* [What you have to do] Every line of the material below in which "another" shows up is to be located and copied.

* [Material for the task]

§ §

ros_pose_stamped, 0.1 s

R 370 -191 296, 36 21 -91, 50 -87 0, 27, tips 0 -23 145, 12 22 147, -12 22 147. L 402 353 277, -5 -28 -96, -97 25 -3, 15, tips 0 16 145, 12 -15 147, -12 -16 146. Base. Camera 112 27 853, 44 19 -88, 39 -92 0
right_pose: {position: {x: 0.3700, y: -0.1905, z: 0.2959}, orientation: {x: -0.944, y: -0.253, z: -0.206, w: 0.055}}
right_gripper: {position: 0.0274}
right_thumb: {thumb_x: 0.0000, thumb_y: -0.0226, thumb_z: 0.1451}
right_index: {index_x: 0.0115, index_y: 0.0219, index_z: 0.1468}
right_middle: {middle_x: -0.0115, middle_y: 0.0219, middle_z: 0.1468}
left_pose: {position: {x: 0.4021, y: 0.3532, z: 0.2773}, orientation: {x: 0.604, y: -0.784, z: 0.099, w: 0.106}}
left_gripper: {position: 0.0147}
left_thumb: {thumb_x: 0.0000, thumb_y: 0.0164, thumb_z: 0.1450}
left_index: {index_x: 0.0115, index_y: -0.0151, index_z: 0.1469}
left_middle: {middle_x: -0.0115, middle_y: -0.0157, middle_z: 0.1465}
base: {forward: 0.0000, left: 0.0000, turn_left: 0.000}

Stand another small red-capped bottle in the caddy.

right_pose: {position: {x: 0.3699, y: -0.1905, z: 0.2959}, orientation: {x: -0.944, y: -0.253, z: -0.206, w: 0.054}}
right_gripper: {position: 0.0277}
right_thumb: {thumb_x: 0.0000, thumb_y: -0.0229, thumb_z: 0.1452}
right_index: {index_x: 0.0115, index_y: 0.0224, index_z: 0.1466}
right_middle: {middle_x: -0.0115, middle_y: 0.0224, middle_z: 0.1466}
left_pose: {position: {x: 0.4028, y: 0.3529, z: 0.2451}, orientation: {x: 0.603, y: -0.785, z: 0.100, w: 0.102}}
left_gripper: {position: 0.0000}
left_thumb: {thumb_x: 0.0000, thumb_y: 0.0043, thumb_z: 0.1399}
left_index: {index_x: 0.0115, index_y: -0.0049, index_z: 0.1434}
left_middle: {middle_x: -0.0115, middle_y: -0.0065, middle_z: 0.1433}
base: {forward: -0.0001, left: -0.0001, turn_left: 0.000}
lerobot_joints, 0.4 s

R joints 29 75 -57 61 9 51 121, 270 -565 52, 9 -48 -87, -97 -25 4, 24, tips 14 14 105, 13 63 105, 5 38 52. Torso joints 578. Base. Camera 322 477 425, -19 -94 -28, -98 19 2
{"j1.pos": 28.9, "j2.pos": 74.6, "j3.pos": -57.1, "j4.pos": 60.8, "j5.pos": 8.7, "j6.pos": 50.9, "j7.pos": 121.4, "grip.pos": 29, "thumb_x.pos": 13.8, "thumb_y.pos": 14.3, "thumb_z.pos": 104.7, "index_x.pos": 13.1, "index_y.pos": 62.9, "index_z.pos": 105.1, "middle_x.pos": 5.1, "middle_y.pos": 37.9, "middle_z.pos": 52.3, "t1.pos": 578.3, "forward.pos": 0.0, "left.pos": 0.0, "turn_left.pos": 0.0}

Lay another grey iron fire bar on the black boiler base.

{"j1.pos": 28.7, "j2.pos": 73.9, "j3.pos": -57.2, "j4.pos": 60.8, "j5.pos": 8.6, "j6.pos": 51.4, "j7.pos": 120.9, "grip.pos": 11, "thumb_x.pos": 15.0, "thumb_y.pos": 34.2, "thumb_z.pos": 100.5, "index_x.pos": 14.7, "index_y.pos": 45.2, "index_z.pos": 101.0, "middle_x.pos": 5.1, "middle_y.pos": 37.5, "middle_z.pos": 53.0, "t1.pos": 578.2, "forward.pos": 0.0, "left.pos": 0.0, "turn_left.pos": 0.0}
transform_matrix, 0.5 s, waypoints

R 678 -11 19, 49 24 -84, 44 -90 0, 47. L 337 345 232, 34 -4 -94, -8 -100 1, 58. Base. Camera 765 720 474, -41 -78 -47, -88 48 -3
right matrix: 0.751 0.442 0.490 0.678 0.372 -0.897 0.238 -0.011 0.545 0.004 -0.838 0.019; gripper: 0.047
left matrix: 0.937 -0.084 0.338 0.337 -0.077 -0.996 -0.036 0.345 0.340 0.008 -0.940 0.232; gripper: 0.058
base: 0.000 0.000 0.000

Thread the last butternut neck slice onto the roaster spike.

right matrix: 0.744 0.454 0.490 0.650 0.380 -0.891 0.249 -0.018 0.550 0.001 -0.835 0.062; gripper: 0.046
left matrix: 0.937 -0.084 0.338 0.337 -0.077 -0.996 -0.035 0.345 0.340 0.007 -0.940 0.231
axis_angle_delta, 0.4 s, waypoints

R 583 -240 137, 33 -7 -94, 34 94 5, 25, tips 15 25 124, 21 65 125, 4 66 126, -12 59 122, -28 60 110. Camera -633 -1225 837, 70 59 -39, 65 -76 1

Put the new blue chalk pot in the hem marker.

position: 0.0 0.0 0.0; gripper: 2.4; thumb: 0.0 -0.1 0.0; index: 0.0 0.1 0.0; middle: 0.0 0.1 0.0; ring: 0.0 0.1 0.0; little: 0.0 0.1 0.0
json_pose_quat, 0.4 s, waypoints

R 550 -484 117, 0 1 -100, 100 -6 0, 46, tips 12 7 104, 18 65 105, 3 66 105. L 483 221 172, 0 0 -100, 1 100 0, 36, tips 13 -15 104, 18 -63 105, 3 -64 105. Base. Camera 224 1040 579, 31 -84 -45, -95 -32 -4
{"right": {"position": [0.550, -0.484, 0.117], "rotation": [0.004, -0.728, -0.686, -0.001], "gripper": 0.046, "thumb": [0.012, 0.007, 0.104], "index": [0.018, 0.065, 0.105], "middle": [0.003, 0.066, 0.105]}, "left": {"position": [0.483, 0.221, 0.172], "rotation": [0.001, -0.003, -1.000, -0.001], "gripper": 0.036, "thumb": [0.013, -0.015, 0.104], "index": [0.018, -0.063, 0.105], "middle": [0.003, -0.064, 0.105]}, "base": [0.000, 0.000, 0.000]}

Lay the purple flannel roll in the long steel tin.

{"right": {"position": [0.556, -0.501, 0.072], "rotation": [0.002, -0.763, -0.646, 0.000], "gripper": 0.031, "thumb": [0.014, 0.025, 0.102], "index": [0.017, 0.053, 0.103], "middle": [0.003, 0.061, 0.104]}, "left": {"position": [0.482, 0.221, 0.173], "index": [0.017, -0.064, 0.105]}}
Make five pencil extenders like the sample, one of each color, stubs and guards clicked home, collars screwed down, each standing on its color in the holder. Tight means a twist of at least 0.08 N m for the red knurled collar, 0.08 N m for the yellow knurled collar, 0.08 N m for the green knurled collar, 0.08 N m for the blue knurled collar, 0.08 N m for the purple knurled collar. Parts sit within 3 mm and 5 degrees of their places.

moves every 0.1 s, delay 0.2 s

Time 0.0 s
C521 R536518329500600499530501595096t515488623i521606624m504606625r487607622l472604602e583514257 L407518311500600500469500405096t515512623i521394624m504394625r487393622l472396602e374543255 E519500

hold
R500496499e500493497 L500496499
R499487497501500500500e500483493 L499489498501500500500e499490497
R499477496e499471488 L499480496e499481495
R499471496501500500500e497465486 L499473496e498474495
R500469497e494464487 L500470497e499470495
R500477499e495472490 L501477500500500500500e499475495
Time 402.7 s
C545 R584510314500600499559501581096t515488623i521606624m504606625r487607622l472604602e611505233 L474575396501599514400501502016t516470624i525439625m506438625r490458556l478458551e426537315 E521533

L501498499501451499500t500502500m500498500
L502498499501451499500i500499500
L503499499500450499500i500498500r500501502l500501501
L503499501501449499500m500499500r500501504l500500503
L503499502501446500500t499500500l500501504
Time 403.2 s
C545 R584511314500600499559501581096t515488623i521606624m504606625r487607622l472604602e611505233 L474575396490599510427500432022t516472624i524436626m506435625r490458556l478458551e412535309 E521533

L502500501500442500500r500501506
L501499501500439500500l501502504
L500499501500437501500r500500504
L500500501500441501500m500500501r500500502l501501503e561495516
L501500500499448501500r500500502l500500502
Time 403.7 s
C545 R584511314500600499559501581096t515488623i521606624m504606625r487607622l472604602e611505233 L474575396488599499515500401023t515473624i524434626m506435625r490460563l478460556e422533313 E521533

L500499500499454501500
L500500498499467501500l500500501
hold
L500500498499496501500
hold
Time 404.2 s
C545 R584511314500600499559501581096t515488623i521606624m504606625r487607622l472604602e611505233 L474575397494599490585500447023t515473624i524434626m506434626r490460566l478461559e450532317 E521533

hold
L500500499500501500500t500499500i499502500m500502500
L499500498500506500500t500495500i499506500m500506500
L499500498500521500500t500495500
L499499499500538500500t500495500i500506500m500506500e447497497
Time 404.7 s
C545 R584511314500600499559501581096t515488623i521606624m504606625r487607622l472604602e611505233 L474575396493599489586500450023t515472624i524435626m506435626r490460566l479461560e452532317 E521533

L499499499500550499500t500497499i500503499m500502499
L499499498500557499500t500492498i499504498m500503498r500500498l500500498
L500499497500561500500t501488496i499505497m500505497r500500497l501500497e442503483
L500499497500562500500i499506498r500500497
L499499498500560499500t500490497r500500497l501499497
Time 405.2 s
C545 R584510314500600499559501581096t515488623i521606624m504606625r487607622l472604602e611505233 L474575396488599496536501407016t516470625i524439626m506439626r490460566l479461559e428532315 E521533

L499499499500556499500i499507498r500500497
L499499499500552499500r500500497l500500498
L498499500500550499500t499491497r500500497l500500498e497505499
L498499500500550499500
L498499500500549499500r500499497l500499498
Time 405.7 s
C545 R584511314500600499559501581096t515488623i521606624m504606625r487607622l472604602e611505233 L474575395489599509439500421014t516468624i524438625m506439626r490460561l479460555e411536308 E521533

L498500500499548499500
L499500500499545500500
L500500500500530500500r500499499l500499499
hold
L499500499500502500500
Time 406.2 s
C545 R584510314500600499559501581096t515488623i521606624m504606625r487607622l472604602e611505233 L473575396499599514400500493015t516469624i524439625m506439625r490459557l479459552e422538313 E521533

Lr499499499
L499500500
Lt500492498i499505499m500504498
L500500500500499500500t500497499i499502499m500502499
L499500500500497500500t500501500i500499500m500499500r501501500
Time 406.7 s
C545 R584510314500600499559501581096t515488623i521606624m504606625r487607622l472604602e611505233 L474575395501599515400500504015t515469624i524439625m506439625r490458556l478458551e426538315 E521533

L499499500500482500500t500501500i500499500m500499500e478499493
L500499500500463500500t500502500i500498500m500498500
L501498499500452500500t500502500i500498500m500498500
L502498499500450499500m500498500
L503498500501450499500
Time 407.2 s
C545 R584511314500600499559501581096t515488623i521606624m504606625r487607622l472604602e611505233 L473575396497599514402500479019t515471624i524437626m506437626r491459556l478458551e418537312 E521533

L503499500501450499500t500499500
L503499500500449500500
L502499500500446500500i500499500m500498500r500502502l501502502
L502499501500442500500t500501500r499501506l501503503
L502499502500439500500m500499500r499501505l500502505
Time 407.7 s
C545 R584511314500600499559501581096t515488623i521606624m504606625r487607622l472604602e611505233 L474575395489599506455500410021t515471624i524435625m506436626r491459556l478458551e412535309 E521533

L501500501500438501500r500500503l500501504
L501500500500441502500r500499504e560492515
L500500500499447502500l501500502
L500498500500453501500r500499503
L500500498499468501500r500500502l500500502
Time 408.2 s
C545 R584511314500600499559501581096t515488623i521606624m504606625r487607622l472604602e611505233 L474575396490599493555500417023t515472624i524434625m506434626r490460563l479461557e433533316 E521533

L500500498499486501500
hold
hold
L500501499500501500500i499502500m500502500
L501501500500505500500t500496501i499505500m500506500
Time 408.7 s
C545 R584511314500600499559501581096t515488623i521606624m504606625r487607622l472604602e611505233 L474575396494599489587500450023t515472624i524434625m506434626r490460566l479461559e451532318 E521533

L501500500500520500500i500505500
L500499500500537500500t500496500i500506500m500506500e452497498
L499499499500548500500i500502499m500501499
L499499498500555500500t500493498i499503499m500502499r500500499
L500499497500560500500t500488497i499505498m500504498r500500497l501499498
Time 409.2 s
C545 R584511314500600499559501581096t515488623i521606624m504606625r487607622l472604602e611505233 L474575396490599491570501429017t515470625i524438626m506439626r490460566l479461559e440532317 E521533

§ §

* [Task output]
Stand another small red-capped bottle in the caddy.
Lay another grey iron fire bar on the black boiler base.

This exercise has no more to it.